Upon inspection of the annotated genes that could not be matched to those from the FASTA descriptions of the library, it became apparent that many genes in the FASTA descriptions use deprecated symbols. By leveraging file hgnc_complete_set.txt from the HGNC archive, it would be possible to convert the gene symbols from the FASTA descriptions of the library to their most up-to-date version, and in this manner avoid multiple mismatches.

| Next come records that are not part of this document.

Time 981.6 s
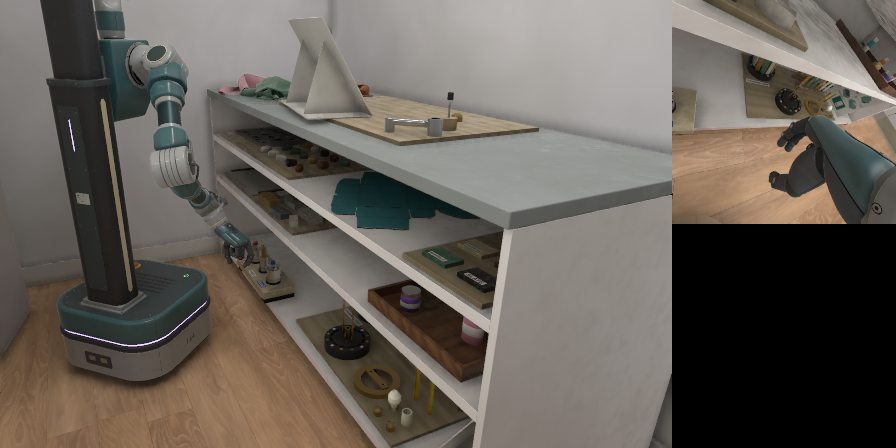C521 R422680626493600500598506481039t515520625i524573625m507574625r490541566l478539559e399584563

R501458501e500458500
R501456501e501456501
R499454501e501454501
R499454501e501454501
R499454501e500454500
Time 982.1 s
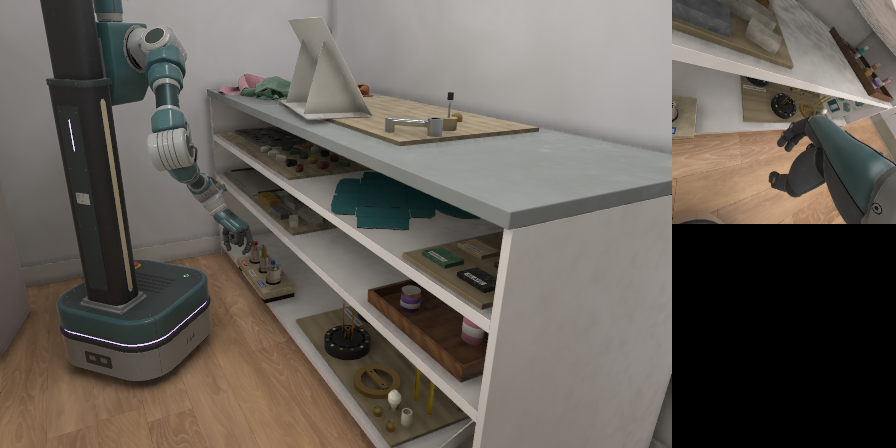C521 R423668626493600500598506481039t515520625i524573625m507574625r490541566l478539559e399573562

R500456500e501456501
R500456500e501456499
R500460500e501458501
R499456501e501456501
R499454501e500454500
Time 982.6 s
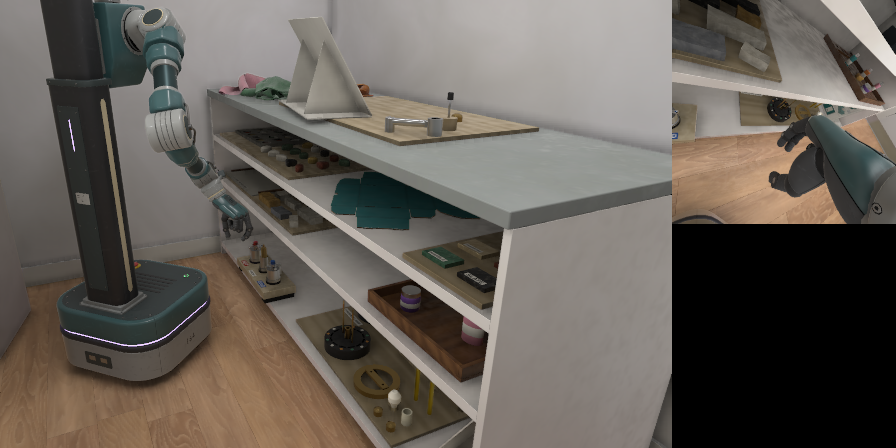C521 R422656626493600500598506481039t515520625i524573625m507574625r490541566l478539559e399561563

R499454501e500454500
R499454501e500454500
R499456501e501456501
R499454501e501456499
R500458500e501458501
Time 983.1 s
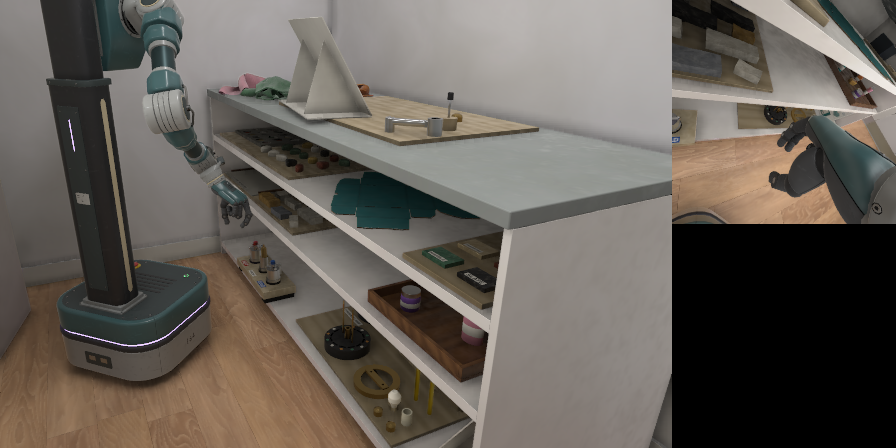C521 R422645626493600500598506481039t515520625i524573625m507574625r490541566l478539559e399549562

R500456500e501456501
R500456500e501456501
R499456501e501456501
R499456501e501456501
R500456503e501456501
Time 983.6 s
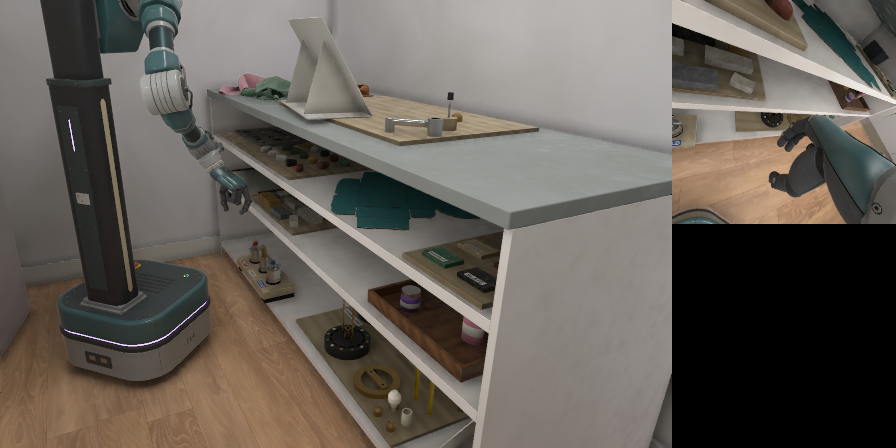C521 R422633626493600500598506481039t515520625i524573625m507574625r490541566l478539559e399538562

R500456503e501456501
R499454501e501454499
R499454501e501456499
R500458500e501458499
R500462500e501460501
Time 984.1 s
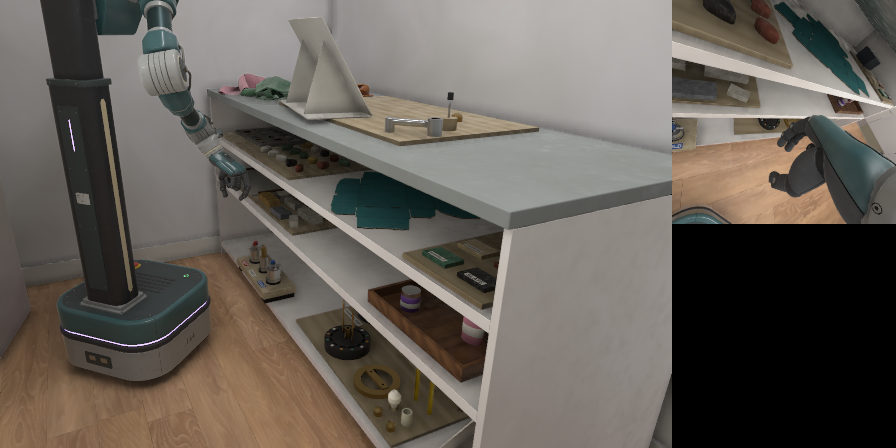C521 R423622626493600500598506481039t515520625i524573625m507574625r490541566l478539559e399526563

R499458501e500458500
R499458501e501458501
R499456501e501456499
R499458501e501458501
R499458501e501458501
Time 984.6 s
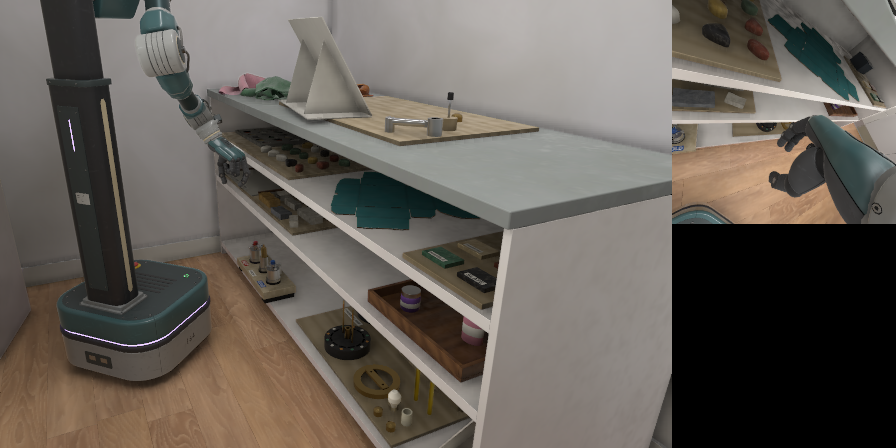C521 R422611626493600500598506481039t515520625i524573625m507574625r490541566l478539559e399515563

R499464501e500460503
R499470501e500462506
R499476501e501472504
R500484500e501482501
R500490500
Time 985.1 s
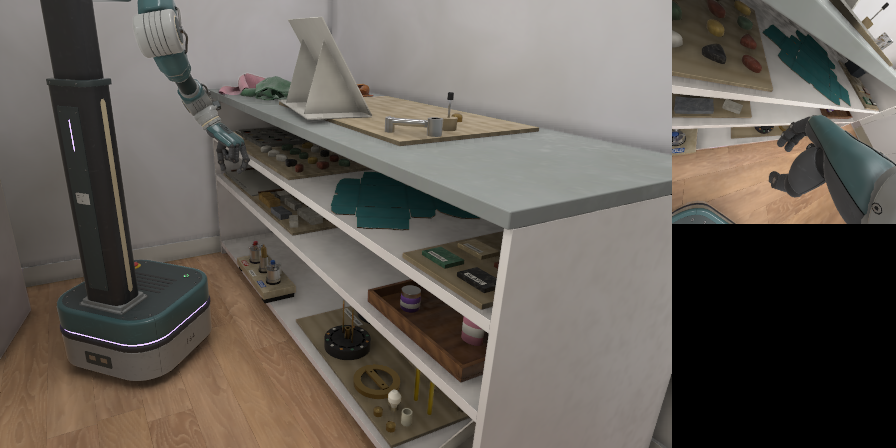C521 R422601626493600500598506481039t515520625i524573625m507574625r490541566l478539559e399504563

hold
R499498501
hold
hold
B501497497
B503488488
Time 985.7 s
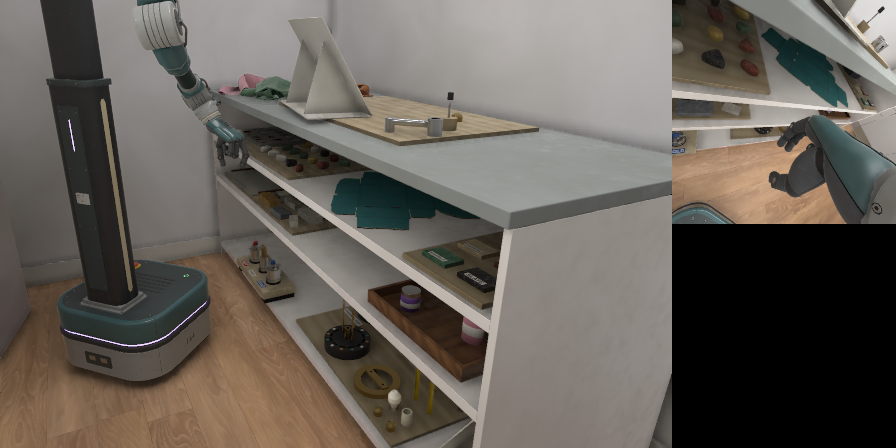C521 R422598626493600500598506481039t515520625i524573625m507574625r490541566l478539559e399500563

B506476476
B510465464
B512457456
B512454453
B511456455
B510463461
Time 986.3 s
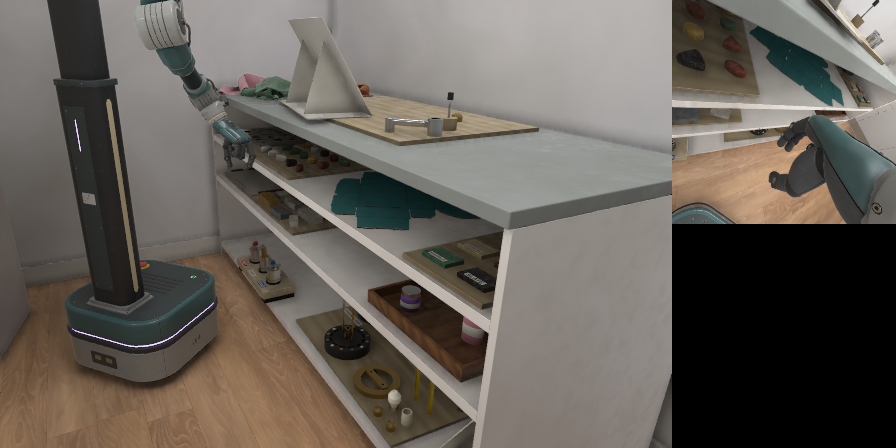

Adapting/Integrating rules in Snakemake

Snakemake is a Python-based workflow management system for building and executing pipelines. A pipeline is made up of rules that represent single steps of the analysis. In a yaml config file parameters and rule-specific input can be adjusted to a new analysis without changing the rules. In a master snake file the desired end points of the analysis are specified, which in turn defines the steps that should be included and executed in the given pipeline run (i.e. with the input and the desired output defined, Snakemake is able infer all steps that have to be performed in-between). It is important to make sure that the format of the input and output of each rule is compatible with the previous and the subsequent rule. For more detailed information, please have a look at the excellent Snakemake documentation.